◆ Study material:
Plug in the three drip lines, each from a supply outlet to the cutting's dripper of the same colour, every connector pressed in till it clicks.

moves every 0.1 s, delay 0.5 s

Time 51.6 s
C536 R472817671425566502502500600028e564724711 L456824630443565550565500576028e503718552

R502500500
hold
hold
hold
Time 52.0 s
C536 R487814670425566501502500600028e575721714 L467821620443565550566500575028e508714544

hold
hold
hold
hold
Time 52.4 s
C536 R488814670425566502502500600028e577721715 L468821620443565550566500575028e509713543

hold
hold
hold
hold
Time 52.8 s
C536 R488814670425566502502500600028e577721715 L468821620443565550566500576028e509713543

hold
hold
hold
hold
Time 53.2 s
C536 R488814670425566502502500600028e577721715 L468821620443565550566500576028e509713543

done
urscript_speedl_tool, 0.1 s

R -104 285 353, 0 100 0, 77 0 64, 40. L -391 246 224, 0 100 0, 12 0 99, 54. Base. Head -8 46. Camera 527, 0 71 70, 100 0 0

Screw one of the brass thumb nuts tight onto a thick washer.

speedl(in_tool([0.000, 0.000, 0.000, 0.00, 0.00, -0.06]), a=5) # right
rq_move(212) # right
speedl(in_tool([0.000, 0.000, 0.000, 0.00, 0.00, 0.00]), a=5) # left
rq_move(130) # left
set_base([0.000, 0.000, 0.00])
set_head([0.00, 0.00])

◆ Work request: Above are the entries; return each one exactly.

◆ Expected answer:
Plug in the three drip lines, each from a supply outlet to the cutting's dripper of the same colour, every connector pressed in till it clicks.

moves every 0.1 s, delay 0.5 s

Time 51.6 s
C536 R472817671425566502502500600028e564724711 L456824630443565550565500576028e503718552

R502500500
hold
hold
hold
Time 52.0 s
C536 R487814670425566501502500600028e575721714 L467821620443565550566500575028e508714544

hold
hold
hold
hold
Time 52.4 s
C536 R488814670425566502502500600028e577721715 L468821620443565550566500575028e509713543

hold
hold
hold
hold
Time 52.8 s
C536 R488814670425566502502500600028e577721715 L468821620443565550566500576028e509713543

hold
hold
hold
hold
Time 53.2 s
C536 R488814670425566502502500600028e577721715 L468821620443565550566500576028e509713543

done
urscript_speedl_tool, 0.1 s

R -104 285 353, 0 100 0, 77 0 64, 40. L -391 246 224, 0 100 0, 12 0 99, 54. Base. Head -8 46. Camera 527, 0 71 70, 100 0 0

Screw one of the brass thumb nuts tight onto a thick washer.

speedl(in_tool([0.000, 0.000, 0.000, 0.00, 0.00, -0.06]), a=5) # right
rq_move(212) # right
speedl(in_tool([0.000, 0.000, 0.000, 0.00, 0.00, 0.00]), a=5) # left
rq_move(130) # left
set_base([0.000, 0.000, 0.00])
set_head([0.00, 0.00])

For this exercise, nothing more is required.